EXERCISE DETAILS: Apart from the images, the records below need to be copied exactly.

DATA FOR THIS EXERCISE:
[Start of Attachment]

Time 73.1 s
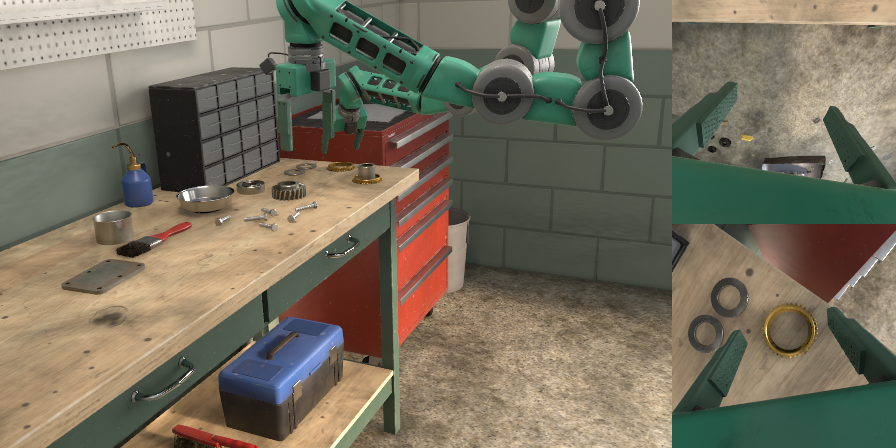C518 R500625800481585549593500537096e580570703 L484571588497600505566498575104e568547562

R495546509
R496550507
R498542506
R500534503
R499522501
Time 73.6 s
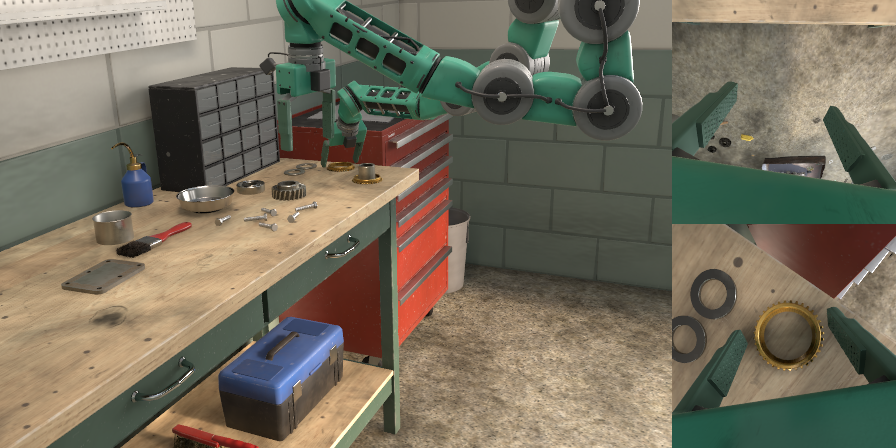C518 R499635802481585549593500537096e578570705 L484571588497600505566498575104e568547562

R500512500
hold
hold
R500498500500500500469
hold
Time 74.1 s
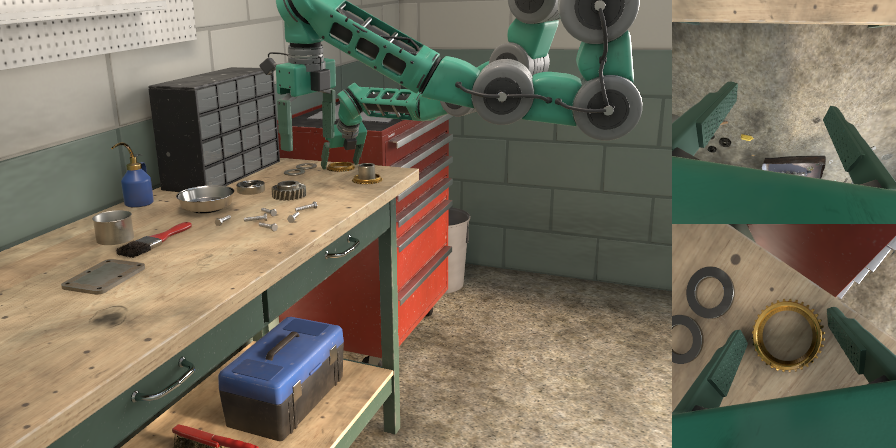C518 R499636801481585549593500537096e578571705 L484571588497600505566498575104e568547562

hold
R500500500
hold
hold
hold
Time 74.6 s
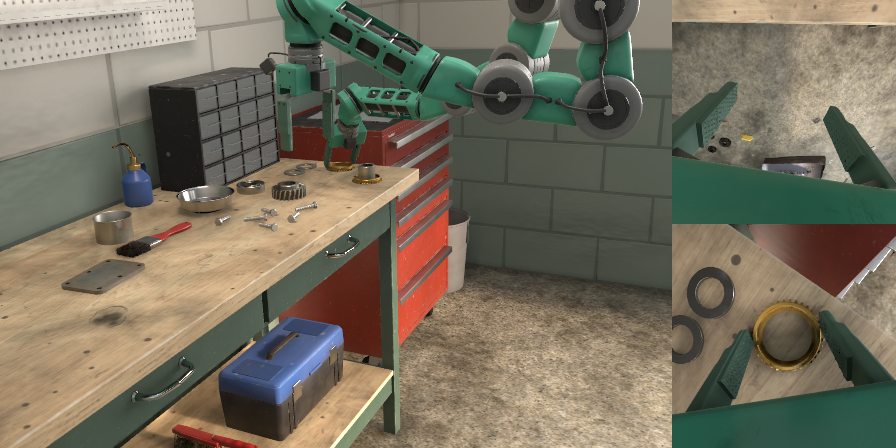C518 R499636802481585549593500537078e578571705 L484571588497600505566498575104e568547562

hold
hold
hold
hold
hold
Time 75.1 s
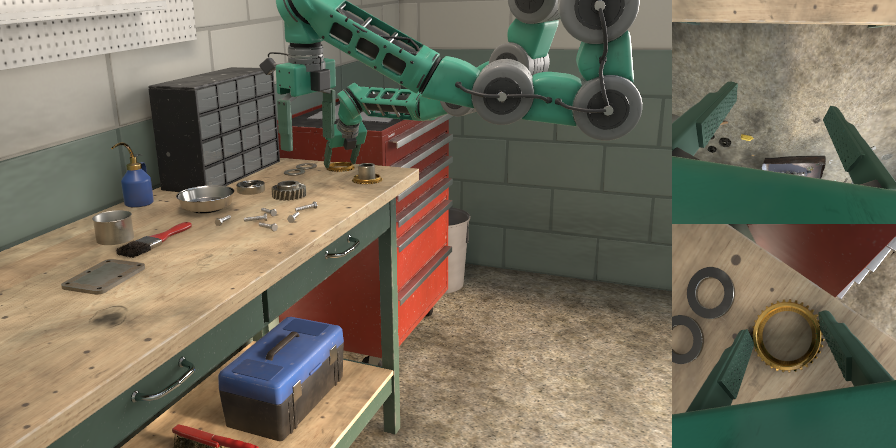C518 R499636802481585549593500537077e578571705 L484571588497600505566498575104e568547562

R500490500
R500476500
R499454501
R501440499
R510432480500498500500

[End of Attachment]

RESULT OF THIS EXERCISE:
Time 73.1 s
C518 R500625800481585549593500537096e580570703 L484571588497600505566498575104e568547562

R495546509
R496550507
R498542506
R500534503
R499522501
Time 73.6 s
C518 R499635802481585549593500537096e578570705 L484571588497600505566498575104e568547562

R500512500
hold
hold
R500498500500500500469
hold
Time 74.1 s
C518 R499636801481585549593500537096e578571705 L484571588497600505566498575104e568547562

hold
R500500500
hold
hold
hold
Time 74.6 s
C518 R499636802481585549593500537078e578571705 L484571588497600505566498575104e568547562

hold
hold
hold
hold
hold
Time 75.1 s
C518 R499636802481585549593500537077e578571705 L484571588497600505566498575104e568547562

R500490500
R500476500
R499454501
R501440499
R510432480500498500500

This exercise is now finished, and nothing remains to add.